Genius in the Shadows
- Author: William Lanouette
- Language: English
- Subject: Leo Szilard
- Genre: Biography
- Publisher: Scribner's Sons
- Publication date: 1992
- Publication place: United States

= Genius in the Shadows =

1992 book by William Lanouette

Genius in the Shadows is a 1992 biography of Leo Szilard by William Lanouette. Leo Szilard was a Hungarian-German-American physicist who is most well known for discovering the nuclear chain reaction. The book covers Szilard's personal life and his work.

== Synopsis ==
The book highlights Szilard being overlooked throughout history yet he was the one to discover the nuclear chain reaction. Szilard was born in Hungary and grew up in Berlin before fleeing Hitler's regime in 1933. That same year Szilard devised the idea that would nickname him the "father of the atom bomb". He did his best to keep this idea to himself but the threat of another world war led him to speak to Albert Einstein about it.

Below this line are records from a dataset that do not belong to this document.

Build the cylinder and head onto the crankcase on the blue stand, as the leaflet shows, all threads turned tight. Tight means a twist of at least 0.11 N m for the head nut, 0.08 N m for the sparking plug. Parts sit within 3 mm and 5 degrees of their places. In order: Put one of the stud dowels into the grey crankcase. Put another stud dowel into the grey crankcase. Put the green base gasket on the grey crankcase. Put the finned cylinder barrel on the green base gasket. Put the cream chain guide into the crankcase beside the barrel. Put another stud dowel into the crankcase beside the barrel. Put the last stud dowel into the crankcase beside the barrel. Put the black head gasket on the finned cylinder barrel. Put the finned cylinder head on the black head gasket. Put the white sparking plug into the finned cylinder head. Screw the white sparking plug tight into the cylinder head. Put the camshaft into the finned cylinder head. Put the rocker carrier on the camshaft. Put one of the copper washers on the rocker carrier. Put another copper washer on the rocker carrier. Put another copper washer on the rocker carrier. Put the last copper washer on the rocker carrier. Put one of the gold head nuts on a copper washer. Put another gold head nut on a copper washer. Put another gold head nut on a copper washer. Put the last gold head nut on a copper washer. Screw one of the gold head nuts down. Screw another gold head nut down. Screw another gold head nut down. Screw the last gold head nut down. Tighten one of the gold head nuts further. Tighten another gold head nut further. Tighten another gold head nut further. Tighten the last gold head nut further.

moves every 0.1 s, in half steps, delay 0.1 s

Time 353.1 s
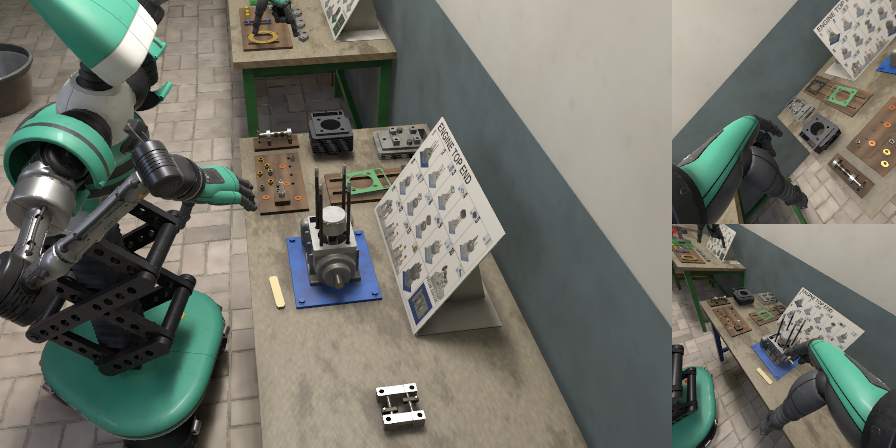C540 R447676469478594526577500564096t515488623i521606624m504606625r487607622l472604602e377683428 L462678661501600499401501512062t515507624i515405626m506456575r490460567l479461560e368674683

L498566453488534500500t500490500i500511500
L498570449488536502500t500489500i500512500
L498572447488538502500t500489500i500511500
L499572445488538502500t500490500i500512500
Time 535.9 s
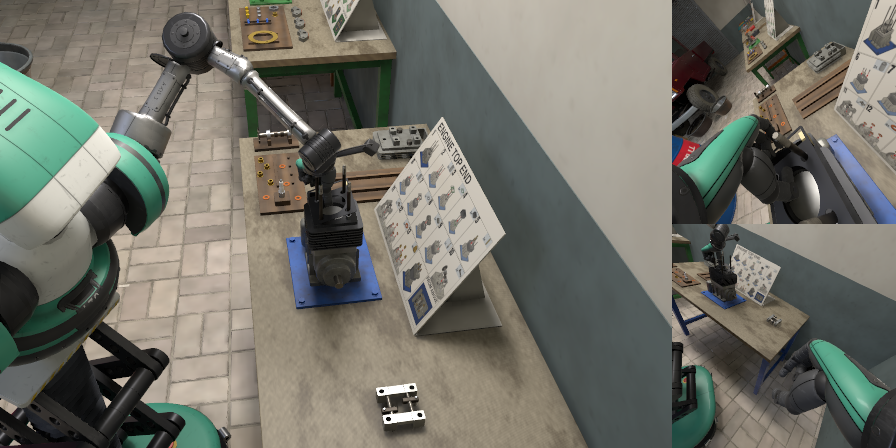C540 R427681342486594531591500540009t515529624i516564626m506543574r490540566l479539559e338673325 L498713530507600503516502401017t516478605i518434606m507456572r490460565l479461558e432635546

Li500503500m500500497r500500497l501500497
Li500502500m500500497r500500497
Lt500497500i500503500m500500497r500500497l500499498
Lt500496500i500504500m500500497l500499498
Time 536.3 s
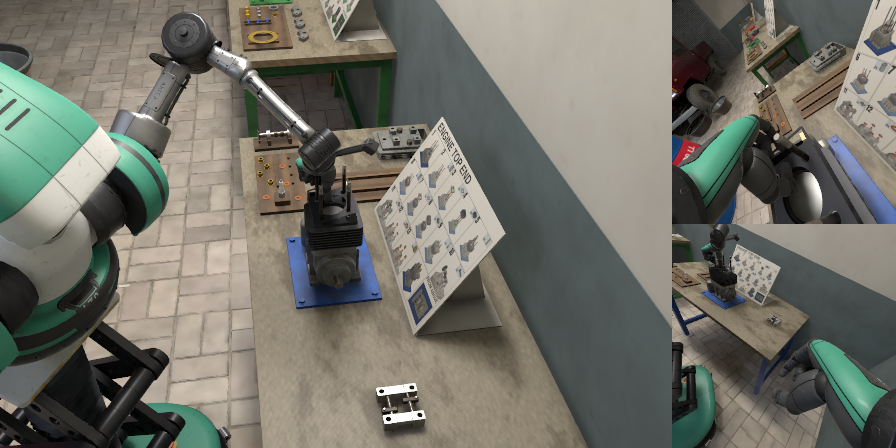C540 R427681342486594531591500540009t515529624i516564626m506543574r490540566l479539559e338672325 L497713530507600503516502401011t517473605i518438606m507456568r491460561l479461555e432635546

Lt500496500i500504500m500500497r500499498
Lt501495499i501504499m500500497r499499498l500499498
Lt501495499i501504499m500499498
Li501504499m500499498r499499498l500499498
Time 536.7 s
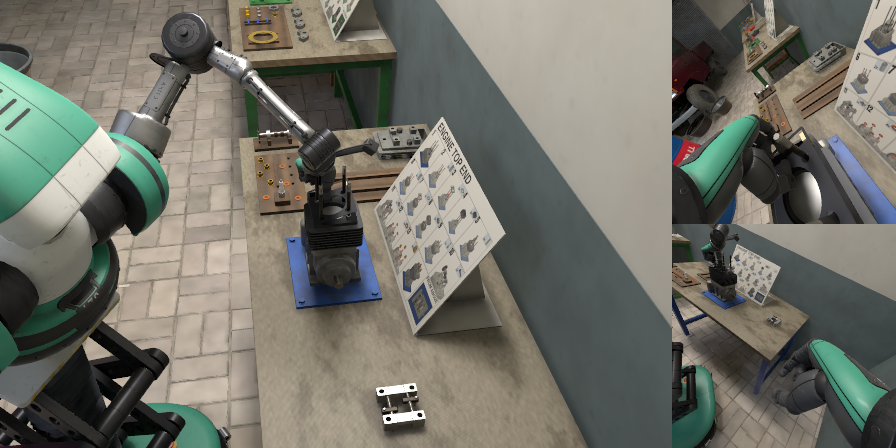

This new concept of a chain reaction brought about new ideas, one being the nuclear bomb, but Szilard had always hoped this idea would lead to a new energy source so humanity would not have to rely on fossil fuels. Harnessing the power from a nuclear chain reaction opened up the possibility for endless new ideas.

Leo Szilard warned Albert Einstein about what could become of this new idea and together they pressured the US government into researching atomic reactions. Szilard would later work with the likes of Albert Einstein, Enrico Fermi, and Robert Oppenheimer on the Manhattan Project. The United States of America was the founder of this group with their main goal being to create the first nuclear weapon. Franklin Delano Roosevelt approved this project and assigned Robert Oppenheimer to be in charge. This project was where the first nuclear weapons would be created. At this point Szilard could only minimize the damage his idea was soon to insure. There was a point after the Manhattan Project when Szilard pushed to outlaw nuclear weapons as a whole.

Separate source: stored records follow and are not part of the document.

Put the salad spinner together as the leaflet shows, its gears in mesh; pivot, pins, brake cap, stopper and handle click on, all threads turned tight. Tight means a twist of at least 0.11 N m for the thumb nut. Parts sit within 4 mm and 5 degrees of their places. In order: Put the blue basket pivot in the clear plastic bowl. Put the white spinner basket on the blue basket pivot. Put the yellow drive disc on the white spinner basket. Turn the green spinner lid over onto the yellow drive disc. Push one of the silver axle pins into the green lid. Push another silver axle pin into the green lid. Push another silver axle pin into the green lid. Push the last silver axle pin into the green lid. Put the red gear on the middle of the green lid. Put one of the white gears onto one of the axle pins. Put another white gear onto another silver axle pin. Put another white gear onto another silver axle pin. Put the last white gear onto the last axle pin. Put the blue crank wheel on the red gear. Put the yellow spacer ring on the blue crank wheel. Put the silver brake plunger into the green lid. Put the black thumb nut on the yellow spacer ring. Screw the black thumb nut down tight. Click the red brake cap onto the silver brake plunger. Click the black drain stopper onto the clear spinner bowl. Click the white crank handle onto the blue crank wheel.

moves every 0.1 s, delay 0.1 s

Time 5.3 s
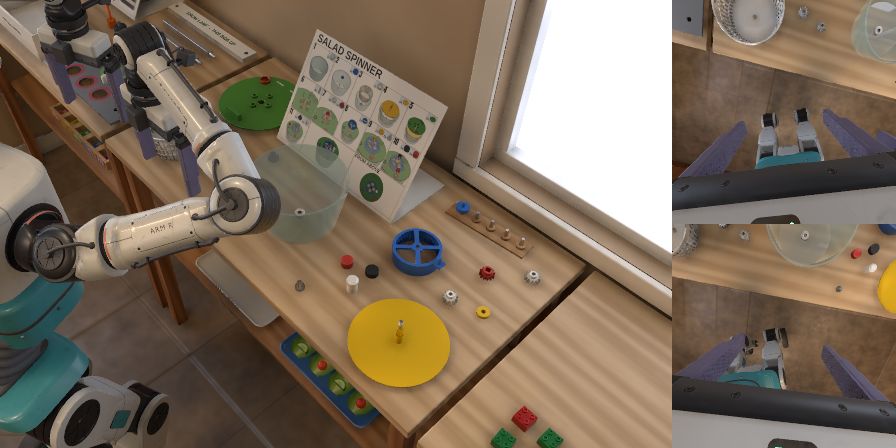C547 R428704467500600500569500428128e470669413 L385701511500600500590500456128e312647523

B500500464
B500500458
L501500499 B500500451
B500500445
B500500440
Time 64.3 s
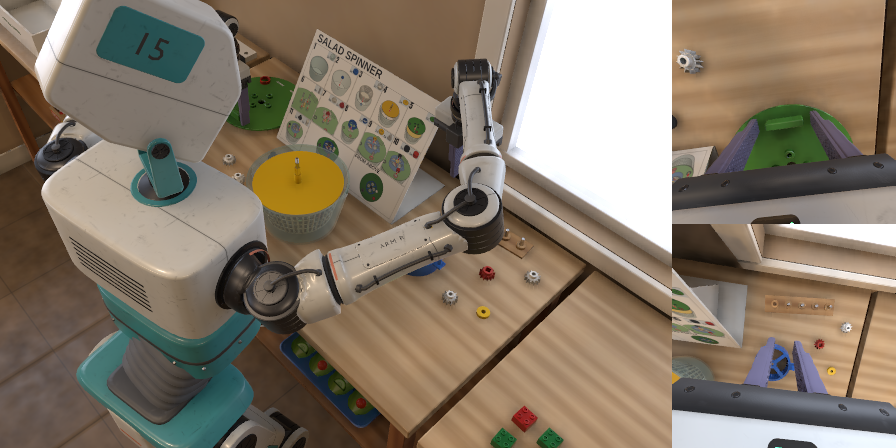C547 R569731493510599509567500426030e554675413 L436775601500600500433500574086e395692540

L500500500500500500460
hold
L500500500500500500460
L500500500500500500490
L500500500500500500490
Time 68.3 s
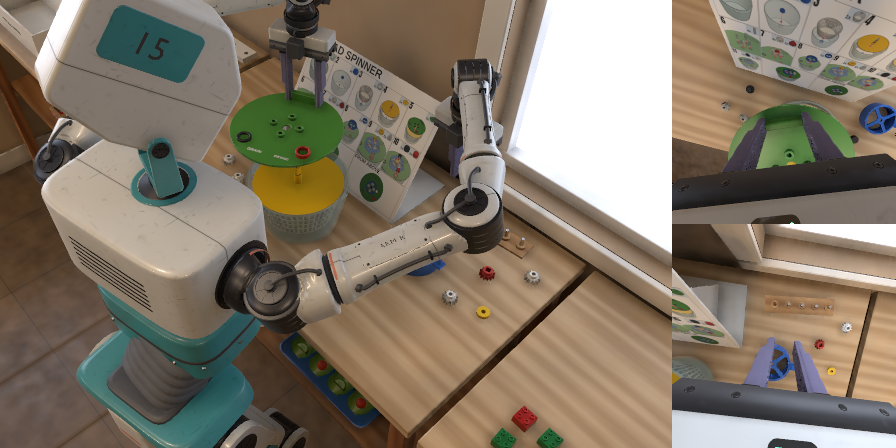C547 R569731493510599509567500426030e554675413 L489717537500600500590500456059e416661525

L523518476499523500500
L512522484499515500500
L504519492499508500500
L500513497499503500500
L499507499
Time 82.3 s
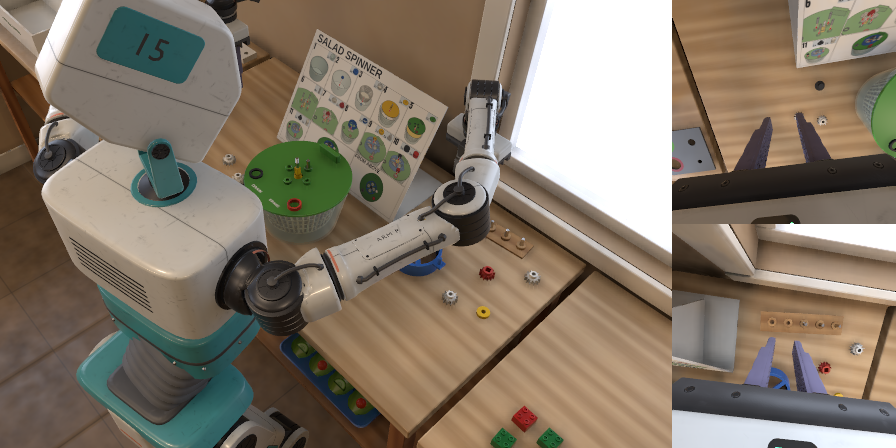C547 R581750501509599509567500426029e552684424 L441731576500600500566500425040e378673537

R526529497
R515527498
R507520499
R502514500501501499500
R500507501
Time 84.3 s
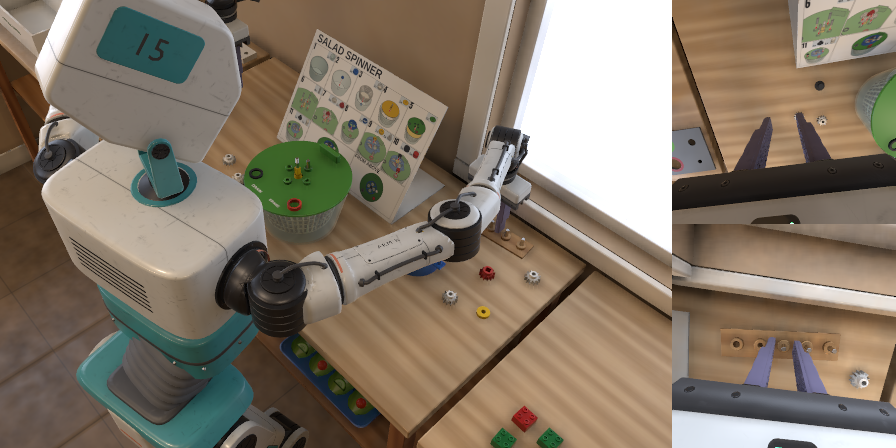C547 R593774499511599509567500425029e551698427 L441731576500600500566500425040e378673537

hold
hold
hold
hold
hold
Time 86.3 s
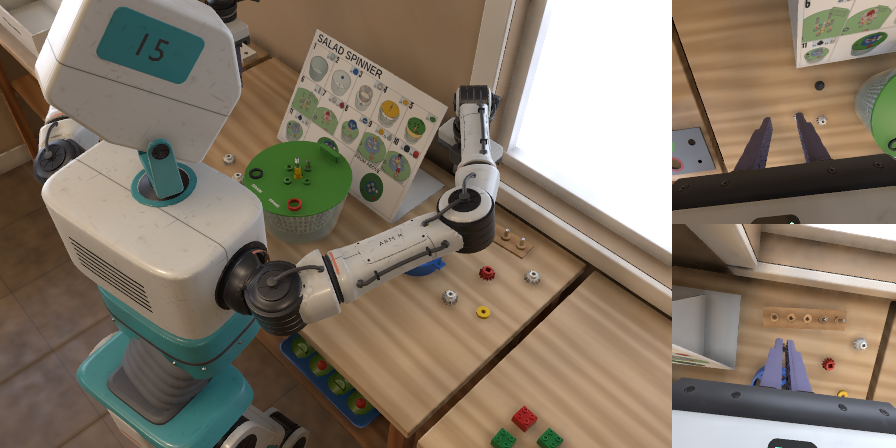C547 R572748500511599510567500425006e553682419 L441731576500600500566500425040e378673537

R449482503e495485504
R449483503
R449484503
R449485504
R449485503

Szilard's life did not only consist of physics and ideas stemming from his nuclear chain reaction. He was interested in biology, especially in dolphins. Szilard wrote The Voice of the Dolphins: And Other Stories which debuted in 1961. A year later he founded the Council for a Livable World which was the first political action committee for arms control. He spent his final days at The Salk Institute for Biological Studies in La Jolla, California, which was developed by incorporating the concepts of science and social studies.

This biography can help to humanize the physicist that brought forward such a polarizing idea. Readers get a chance to understand the scientist and the intentions behind his ideas. Szilard's ideas led to many others' success and awards. This book gives an inside view of the type of person Szilard was and the impact he made on others.

== Editions ==

- Lanouette, W (1992), Genius in the Shadows, US: C. Scribner's Sons
- Lanouette, W (1994), Genius in the Shadows, US: University of Chicago Press
- Lanouette, W (2013), Genius in the Shadows, US: Skyhorse

== Reception ==
Genius in the Shadows received favorable reviews from Publishers Weekly, Nature, New York Times Book Review, New York Review of Books and others.